In the early 2000s, Interplay Entertainment attempted to expand into the console game market, which they had previously ignored in favor of the PC game market. At the time, Interplay was undergoing a period of financial hardship, an issue that would persist for several years. Journalist Kat Bailey credits Interplay's financial struggles to the increased cost for game development, and the industry shift toward console gaming in the late 1990s. In 2001, Interplay released Baldur's Gate: Dark Alliance, the first console entry in the Baldur's Gate series. Baldur's Gate: Dark Alliance was a commercial success, and sold over one million copies by 2003. This in turn inspired Interplay to greenlight development on a console entry to the Fallout series.

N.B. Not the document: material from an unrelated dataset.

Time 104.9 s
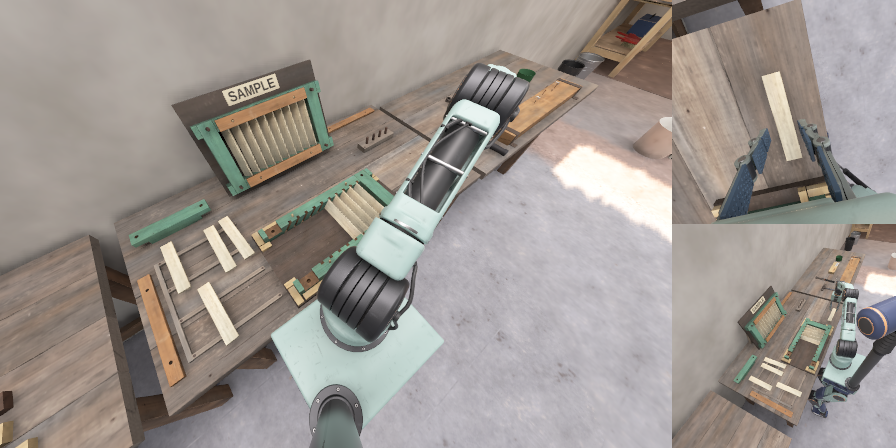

The idea for a Fallout console game had existed for years before development began on Fallout: Brotherhood of Steel. Designer Chris Pasetto noted that an initial pitch was to make it a first-person shooter. After the release of Baldur's Gate: Dark Alliance, Interplay mandated that Fallout: Brotherhood of Steel should feature more action oriented gameplay as opposed to the role-playing gameplay that had previously defined the series. Additionally, it would need to use the Snowblind game engine, which had been developed by Snowblind Studios for Baldur's Gate: Dark Alliance. Pasetto described the engine as a "rigid template". In an interview with Eurogamer, Pasetto said, "We didn't have the engineering bandwidth to do more than a few tweaks. Our main technical focus was improving the ranged combat for the gun-focused gameplay of Fallout."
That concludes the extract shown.